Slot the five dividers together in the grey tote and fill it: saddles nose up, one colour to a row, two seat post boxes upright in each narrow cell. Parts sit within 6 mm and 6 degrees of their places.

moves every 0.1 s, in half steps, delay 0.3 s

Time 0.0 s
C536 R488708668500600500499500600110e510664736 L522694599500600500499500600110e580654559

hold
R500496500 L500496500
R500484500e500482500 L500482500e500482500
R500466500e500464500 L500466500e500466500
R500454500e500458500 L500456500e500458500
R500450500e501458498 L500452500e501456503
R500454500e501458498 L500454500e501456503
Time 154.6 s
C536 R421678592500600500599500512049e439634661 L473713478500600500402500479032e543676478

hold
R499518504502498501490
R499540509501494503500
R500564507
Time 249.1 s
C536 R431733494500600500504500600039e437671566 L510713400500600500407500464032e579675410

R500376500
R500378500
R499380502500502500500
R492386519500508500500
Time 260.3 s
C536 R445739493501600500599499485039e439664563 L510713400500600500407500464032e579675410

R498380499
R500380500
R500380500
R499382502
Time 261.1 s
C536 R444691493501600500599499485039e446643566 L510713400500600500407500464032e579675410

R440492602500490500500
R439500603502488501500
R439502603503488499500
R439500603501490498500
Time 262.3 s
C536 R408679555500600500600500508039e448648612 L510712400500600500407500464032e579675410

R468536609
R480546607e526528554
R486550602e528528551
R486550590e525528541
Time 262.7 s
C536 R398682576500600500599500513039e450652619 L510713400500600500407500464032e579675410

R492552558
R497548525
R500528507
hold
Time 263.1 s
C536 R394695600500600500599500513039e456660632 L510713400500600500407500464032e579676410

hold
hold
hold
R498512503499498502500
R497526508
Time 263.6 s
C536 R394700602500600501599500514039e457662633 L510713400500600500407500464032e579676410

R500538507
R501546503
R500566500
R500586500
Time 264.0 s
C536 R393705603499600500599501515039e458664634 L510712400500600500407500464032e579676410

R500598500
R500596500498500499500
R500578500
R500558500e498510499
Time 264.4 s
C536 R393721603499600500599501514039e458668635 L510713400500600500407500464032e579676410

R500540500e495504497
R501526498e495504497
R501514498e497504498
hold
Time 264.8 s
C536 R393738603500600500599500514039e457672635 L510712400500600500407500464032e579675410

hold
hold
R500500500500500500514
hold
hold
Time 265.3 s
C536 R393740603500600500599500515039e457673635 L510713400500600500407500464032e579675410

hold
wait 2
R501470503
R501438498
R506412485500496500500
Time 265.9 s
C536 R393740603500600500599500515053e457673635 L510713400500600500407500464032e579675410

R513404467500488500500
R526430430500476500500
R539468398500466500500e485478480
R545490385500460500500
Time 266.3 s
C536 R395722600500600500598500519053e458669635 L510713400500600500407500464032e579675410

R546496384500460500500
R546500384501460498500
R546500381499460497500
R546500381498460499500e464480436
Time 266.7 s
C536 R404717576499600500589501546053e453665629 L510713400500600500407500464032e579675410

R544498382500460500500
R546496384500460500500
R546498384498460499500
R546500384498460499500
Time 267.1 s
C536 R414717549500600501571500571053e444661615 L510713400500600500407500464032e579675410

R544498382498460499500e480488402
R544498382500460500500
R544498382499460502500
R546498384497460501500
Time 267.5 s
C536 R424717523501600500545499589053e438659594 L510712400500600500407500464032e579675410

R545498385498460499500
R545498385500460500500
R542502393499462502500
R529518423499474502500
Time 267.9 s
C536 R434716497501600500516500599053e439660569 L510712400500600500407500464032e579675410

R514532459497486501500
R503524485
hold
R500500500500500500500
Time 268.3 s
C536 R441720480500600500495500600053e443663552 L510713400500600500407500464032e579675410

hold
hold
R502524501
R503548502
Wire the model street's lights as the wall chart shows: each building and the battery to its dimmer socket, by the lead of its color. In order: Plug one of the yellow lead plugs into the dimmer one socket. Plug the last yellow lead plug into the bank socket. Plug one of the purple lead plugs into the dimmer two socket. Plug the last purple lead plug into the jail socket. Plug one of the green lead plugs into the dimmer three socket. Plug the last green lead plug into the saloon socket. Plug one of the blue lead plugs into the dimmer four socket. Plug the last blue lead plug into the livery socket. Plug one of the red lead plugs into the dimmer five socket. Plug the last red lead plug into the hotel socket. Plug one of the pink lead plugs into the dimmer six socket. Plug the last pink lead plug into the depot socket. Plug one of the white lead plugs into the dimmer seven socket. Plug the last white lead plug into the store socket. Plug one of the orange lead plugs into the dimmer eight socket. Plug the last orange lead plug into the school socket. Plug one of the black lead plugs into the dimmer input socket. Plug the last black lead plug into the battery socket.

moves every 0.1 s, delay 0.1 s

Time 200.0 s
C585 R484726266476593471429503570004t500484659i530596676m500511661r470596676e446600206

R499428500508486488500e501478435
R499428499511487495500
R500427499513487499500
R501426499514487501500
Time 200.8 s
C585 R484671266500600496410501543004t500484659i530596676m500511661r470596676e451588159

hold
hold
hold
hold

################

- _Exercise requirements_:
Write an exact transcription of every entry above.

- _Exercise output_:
Slot the five dividers together in the grey tote and fill it: saddles nose up, one colour to a row, two seat post boxes upright in each narrow cell. Parts sit within 6 mm and 6 degrees of their places.

moves every 0.1 s, in half steps, delay 0.3 s

Time 0.0 s
C536 R488708668500600500499500600110e510664736 L522694599500600500499500600110e580654559

hold
R500496500 L500496500
R500484500e500482500 L500482500e500482500
R500466500e500464500 L500466500e500466500
R500454500e500458500 L500456500e500458500
R500450500e501458498 L500452500e501456503
R500454500e501458498 L500454500e501456503
Time 154.6 s
C536 R421678592500600500599500512049e439634661 L473713478500600500402500479032e543676478

hold
R499518504502498501490
R499540509501494503500
R500564507
Time 249.1 s
C536 R431733494500600500504500600039e437671566 L510713400500600500407500464032e579675410

R500376500
R500378500
R499380502500502500500
R492386519500508500500
Time 260.3 s
C536 R445739493501600500599499485039e439664563 L510713400500600500407500464032e579675410

R498380499
R500380500
R500380500
R499382502
Time 261.1 s
C536 R444691493501600500599499485039e446643566 L510713400500600500407500464032e579675410

R440492602500490500500
R439500603502488501500
R439502603503488499500
R439500603501490498500
Time 262.3 s
C536 R408679555500600500600500508039e448648612 L510712400500600500407500464032e579675410

R468536609
R480546607e526528554
R486550602e528528551
R486550590e525528541
Time 262.7 s
C536 R398682576500600500599500513039e450652619 L510713400500600500407500464032e579675410

R492552558
R497548525
R500528507
hold
Time 263.1 s
C536 R394695600500600500599500513039e456660632 L510713400500600500407500464032e579676410

hold
hold
hold
R498512503499498502500
R497526508
Time 263.6 s
C536 R394700602500600501599500514039e457662633 L510713400500600500407500464032e579676410

R500538507
R501546503
R500566500
R500586500
Time 264.0 s
C536 R393705603499600500599501515039e458664634 L510712400500600500407500464032e579676410

R500598500
R500596500498500499500
R500578500
R500558500e498510499
Time 264.4 s
C536 R393721603499600500599501514039e458668635 L510713400500600500407500464032e579676410

R500540500e495504497
R501526498e495504497
R501514498e497504498
hold
Time 264.8 s
C536 R393738603500600500599500514039e457672635 L510712400500600500407500464032e579675410

hold
hold
R500500500500500500514
hold
hold
Time 265.3 s
C536 R393740603500600500599500515039e457673635 L510713400500600500407500464032e579675410

hold
wait 2
R501470503
R501438498
R506412485500496500500
Time 265.9 s
C536 R393740603500600500599500515053e457673635 L510713400500600500407500464032e579675410

R513404467500488500500
R526430430500476500500
R539468398500466500500e485478480
R545490385500460500500
Time 266.3 s
C536 R395722600500600500598500519053e458669635 L510713400500600500407500464032e579675410

R546496384500460500500
R546500384501460498500
R546500381499460497500
R546500381498460499500e464480436
Time 266.7 s
C536 R404717576499600500589501546053e453665629 L510713400500600500407500464032e579675410

R544498382500460500500
R546496384500460500500
R546498384498460499500
R546500384498460499500
Time 267.1 s
C536 R414717549500600501571500571053e444661615 L510713400500600500407500464032e579675410

R544498382498460499500e480488402
R544498382500460500500
R544498382499460502500
R546498384497460501500
Time 267.5 s
C536 R424717523501600500545499589053e438659594 L510712400500600500407500464032e579675410

R545498385498460499500
R545498385500460500500
R542502393499462502500
R529518423499474502500
Time 267.9 s
C536 R434716497501600500516500599053e439660569 L510712400500600500407500464032e579675410

R514532459497486501500
R503524485
hold
R500500500500500500500
Time 268.3 s
C536 R441720480500600500495500600053e443663552 L510713400500600500407500464032e579675410

hold
hold
R502524501
R503548502
Wire the model street's lights as the wall chart shows: each building and the battery to its dimmer socket, by the lead of its color. In order: Plug one of the yellow lead plugs into the dimmer one socket. Plug the last yellow lead plug into the bank socket. Plug one of the purple lead plugs into the dimmer two socket. Plug the last purple lead plug into the jail socket. Plug one of the green lead plugs into the dimmer three socket. Plug the last green lead plug into the saloon socket. Plug one of the blue lead plugs into the dimmer four socket. Plug the last blue lead plug into the livery socket. Plug one of the red lead plugs into the dimmer five socket. Plug the last red lead plug into the hotel socket. Plug one of the pink lead plugs into the dimmer six socket. Plug the last pink lead plug into the depot socket. Plug one of the white lead plugs into the dimmer seven socket. Plug the last white lead plug into the store socket. Plug one of the orange lead plugs into the dimmer eight socket. Plug the last orange lead plug into the school socket. Plug one of the black lead plugs into the dimmer input socket. Plug the last black lead plug into the battery socket.

moves every 0.1 s, delay 0.1 s

Time 200.0 s
C585 R484726266476593471429503570004t500484659i530596676m500511661r470596676e446600206

R499428500508486488500e501478435
R499428499511487495500
R500427499513487499500
R501426499514487501500
Time 200.8 s
C585 R484671266500600496410501543004t500484659i530596676m500511661r470596676e451588159

hold
hold
hold
hold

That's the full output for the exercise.